Significance. If the empirical claims hold under rigorous validation, the paper would provide concrete evidence that, within tabular SE optimization, state-of-the-art AI methods can be reduced to a few dozen lines each without sacrificing (and sometimes improving) performance, speed, and data efficiency. The explicit open-source release (pip install ezr; github.com/timm/moot) and emphasis on reproducibility constitute a clear strength. This could shift emphasis in SE research toward minimal, readable implementations rather than ever-larger libraries.

major comments (1)
  1. [Results / MOOT evaluation] The central performance claim (abstract and results section) that EZR tools 'perform as well as or better than' SHAP, LIME, SMAC3, and FASTREAD on the 120+ MOOT tasks, while being 500× faster and using orders of magnitude less labeled data, is load-bearing yet unsupported by any description of experimental protocol. No information is supplied on data splits, cross-validation scheme, number of runs, statistical tests, hyperparameter search budgets for baselines, whether all methods received identical labeled subsets, or the precise metric/threshold used to declare 'as well as or better.' This omission prevents verification that comparisons are fair and unbiased.
minor comments (2)
  1. [Abstract and implementation description] The abstract asserts that 'classical algorithms collapse to a few lines each' and that a state-of-the-art active learner fits in ~80 lines, but the manuscript would benefit from an explicit table or appendix listing line counts per component to make this claim verifiable.
  2. [Results] The claim of 'building trees from fewer than ten variables even when thousands are available' is interesting but would be strengthened by reporting the distribution of selected variables across tasks rather than a single bound.

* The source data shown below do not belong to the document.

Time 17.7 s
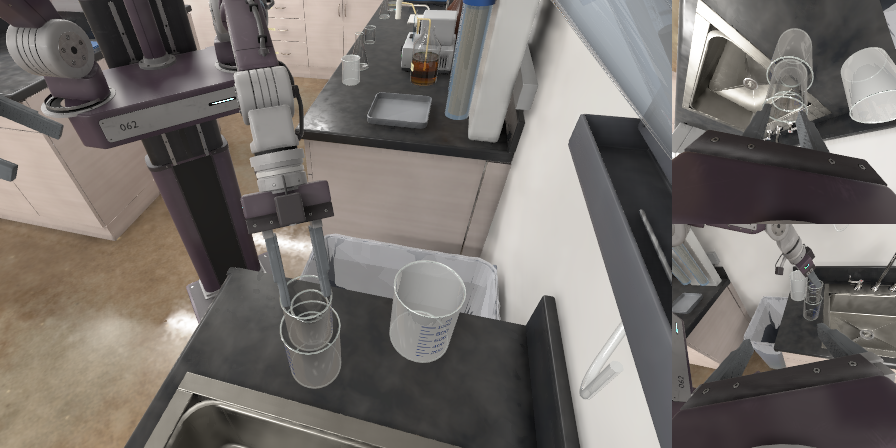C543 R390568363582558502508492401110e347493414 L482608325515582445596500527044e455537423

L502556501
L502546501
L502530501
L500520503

Simulated Author's Rebuttal

1 responses · 0 unresolved

We thank the referee for their thorough review and for highlighting the need for greater transparency in our experimental protocol. We agree that this information is essential for verifying the central claims and will revise the manuscript to include it.

read point-by-point responses
  1. Referee: The central performance claim (abstract and results section) that EZR tools 'perform as well as or better than' SHAP, LIME, SMAC3, and FASTREAD on the 120+ MOOT tasks, while being 500× faster and using orders of magnitude less labeled data, is load-bearing yet unsupported by any description of experimental protocol. No information is supplied on data splits, cross-validation scheme, number of runs, statistical tests, hyperparameter search budgets for baselines, whether all methods received identical labeled subsets, or the precise metric/threshold used to declare 'as well as or better.' This omission prevents verification that comparisons are fair and unbiased.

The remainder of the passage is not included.